The algorithm essentially simulates the future by simulating a bunch of random paths from its starting position, it then chooses the path that managed to generate the most steps, then the algorithm takes an X number of steps along that chosen path, then it loops on it, simulating another set of random paths from its new position,

Here's a visual example of it simulating hundreds of futures from its initial starting position which is inside a ring with a small opening.

Here's a visual example of it simulating futures from its new starting position which is now outside the ring.

The algorithm as a result is able to find its way out of any maze no matter how difficult, given enough computing power.

Even though it can find it's way out of any maze, it is of course just a simple algorithm brute forcing a solution. Also in this situation i am giving my algorithm a goal by deciding what i mean by "most futures". Where as in the research paper, most futures is determined by something much deeper, far more general, and more complex.  Also the only thing my algorithm can really do is solve maze problems, it can't do much else. Where as the algorithm in the research paper can balance a pole on a cart, or use a tool to retrieve a trapped object, all without redefining "most futures".

There is however one very interesting thing that my algorithm does.

Without changing the algorithm, the very same algorithm that can escape mazes, also does something very interesting.

If it has no maze to solve, it will always gradually move to the center of its container and stay there.
This is interesting because not only did i not tell it do this, nor did i expect this to happen when first starting this project. But perhaps more importantly, it's interesting because it correlates very well with the first experiment Alex does as shown in his research paper, which is the particle in the box experiment. 
As said in the research paper. "As a first example of causal entropic forcing applied to a mechanical system, we considered a particle in a twodimensional box [13]. We found that applying forcing to both of the particle’s momentum degrees of freedom had the effect of pushing the particle toward the center of the box, as shown in Fig. 2(a)"
The reason my algorithm gradually moves to the center of the box, is the same reason why the algorithm in the research paper also moves the particle towards the center of the box. That reason is the fact that by moving towards the center, it maximizes its future freedom of action.

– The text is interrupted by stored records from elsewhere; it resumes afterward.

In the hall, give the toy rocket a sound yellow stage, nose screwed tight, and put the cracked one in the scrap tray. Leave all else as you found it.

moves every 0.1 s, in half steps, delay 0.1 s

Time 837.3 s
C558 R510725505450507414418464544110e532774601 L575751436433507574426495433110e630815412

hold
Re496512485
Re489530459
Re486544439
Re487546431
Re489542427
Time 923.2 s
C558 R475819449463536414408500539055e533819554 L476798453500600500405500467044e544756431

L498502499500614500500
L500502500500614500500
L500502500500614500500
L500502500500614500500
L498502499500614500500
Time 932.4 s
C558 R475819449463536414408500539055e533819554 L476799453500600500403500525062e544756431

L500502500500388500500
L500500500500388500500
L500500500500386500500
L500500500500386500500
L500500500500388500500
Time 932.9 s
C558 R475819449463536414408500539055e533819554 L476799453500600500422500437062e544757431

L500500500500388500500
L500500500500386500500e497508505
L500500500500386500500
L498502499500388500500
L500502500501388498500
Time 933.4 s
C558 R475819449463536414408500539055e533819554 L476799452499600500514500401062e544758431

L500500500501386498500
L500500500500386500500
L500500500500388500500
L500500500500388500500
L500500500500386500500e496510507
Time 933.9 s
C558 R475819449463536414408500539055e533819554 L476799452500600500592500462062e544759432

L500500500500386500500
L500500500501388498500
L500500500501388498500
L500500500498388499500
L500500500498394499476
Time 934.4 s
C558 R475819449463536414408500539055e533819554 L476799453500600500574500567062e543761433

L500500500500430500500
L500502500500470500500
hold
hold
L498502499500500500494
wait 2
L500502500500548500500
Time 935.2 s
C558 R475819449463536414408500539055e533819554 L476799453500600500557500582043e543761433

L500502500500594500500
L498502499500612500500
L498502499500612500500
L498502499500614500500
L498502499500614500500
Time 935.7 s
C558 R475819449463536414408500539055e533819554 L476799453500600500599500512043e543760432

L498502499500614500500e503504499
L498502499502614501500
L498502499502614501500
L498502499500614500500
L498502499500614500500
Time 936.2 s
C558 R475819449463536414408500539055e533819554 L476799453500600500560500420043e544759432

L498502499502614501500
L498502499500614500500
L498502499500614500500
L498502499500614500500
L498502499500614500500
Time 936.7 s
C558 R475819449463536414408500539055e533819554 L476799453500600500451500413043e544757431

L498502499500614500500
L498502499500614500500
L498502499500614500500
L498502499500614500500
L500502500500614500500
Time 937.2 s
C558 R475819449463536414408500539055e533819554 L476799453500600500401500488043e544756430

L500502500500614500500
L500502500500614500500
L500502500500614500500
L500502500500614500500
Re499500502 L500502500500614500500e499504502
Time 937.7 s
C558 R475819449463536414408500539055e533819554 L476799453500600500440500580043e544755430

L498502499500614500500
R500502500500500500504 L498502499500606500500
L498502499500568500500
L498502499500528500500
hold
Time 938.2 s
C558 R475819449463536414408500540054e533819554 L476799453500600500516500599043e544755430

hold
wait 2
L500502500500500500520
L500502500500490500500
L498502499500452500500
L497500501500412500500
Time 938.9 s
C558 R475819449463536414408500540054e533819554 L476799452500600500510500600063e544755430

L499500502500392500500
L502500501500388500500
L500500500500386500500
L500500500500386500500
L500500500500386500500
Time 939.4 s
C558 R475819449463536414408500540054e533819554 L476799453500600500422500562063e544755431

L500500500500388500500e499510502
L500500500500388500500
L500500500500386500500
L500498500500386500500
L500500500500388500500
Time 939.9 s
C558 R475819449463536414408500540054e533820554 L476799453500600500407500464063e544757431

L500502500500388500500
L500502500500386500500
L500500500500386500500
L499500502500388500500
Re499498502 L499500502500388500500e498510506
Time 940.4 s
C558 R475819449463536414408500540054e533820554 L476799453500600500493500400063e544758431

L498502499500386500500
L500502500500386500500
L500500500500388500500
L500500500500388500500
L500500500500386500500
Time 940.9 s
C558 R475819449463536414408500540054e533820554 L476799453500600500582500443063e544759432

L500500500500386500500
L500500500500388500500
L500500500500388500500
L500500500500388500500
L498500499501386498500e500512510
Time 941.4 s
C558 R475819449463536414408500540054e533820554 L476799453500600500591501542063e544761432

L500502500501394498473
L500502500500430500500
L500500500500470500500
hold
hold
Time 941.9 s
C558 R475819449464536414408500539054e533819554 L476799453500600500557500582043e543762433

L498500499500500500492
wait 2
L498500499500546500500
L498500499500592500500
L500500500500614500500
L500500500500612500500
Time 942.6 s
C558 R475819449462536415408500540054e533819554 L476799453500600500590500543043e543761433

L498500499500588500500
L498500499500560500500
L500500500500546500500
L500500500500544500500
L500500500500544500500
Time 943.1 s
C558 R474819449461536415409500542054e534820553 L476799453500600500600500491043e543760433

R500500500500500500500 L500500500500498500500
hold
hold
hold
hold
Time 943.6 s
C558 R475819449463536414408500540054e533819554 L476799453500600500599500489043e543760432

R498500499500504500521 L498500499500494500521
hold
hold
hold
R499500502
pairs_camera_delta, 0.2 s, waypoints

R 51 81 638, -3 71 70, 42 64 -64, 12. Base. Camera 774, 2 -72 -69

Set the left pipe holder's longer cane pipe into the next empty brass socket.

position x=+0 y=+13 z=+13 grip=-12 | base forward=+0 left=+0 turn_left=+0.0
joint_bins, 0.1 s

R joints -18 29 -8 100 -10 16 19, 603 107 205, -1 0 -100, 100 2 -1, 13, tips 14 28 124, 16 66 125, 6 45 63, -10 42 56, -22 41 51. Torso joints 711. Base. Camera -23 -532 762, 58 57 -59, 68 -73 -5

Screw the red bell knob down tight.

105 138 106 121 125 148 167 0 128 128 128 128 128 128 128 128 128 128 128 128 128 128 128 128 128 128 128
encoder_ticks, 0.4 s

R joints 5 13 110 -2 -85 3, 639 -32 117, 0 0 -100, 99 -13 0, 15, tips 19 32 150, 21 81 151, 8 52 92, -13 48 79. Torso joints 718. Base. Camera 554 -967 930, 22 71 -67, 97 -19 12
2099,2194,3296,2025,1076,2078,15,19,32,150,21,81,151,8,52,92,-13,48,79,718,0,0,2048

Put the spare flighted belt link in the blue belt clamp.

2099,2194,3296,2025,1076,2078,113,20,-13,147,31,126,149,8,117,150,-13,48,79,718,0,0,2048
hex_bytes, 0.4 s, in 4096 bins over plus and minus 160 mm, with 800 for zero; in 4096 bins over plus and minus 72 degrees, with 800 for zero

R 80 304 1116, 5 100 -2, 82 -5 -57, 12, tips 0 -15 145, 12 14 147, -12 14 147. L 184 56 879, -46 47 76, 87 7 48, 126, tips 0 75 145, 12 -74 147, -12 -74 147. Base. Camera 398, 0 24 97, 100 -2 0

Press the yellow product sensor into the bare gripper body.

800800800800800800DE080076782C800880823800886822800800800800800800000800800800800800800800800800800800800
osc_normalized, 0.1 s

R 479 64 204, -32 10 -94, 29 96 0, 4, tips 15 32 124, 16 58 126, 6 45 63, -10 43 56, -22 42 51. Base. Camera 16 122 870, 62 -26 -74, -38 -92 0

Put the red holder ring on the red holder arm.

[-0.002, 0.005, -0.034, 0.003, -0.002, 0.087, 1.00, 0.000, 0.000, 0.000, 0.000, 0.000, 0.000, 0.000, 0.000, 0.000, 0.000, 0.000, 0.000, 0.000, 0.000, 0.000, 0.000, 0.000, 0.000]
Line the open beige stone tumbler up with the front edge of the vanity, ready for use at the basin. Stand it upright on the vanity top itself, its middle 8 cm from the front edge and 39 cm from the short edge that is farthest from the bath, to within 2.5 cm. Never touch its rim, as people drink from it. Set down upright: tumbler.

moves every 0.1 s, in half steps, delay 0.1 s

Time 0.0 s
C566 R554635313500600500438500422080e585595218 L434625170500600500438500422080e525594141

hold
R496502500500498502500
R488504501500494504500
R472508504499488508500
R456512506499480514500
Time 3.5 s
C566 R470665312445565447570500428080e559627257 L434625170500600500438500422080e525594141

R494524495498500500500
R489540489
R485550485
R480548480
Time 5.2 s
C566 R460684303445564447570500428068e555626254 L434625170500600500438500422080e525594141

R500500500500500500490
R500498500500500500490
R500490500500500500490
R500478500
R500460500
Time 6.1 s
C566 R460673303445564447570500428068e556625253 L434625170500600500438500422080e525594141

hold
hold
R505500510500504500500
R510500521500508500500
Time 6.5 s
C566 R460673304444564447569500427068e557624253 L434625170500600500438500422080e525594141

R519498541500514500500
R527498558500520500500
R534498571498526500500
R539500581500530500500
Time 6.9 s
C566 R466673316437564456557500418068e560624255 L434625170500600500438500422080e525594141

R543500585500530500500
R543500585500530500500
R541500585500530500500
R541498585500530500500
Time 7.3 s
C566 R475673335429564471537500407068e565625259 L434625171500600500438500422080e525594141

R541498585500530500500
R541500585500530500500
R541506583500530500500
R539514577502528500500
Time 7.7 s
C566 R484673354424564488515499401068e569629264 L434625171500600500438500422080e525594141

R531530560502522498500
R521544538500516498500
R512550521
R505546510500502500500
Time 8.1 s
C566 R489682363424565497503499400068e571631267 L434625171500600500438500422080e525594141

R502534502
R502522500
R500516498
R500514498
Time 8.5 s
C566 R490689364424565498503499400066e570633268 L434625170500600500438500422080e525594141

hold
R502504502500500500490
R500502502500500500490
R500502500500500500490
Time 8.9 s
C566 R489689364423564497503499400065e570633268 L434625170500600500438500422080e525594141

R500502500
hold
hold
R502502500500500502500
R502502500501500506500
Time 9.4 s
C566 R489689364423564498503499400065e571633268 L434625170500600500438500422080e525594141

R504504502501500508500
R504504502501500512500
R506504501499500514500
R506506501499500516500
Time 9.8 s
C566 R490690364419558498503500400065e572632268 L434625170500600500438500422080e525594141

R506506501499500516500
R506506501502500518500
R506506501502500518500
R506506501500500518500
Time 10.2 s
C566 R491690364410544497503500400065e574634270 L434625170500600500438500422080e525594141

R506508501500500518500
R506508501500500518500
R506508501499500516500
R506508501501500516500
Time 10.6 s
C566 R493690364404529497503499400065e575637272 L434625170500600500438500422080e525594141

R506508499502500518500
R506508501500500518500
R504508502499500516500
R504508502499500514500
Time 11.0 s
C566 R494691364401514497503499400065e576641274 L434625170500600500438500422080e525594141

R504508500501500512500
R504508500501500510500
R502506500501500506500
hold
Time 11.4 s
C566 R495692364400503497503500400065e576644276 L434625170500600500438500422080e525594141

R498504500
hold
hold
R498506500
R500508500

I unknowingly was able to replicate Alex's particle in the box experiment by making an algorithm that can solve any maze using the principle of trying to maximize future freedom.

I feel as if this hints towards some deeper truths regarding this idea of maximizing future freedom.

Even though the math behind the causal entropic forcing as shown in the research paper may be too difficult to apply to real world problems. It could be that simply focusing on trying to create better and better algorithms that maximize future freedom of action. Could naturally result in the emergence of more general artificial intelligent systems that increasingly do a wide variety of unexpected things. 

I think Deep Q Neural Networks share similarities with this concept of maximizing future freedom of options.


  1. This article has already radically altered the way I conceptualize my current research in AI. The graphics along with the explanations makes it easily understood and applied to my view of AI.

    Visualizing this/these concepts suggests a way to create a neural net that would operate and perform like a biological brain. Since we typically train humans from birth and beyond by setting boundaries rather than developing specific learning paths that works well with the concepts you have espoused in this article. Great job!

  2. Hi Roshawan, A pleasure to read your new blog, I feelt too lonely!

    Your approach is quite interesting, really, it is a new conceptuallization of the original idea as it differs from the way Alexander describe it in one thing: he uses a time horizon, so the number of steps is limited to let say 100.

    There is only one small change to make those path "fractals" like I do... write me a mail and I will guide you to the fractal side of the force!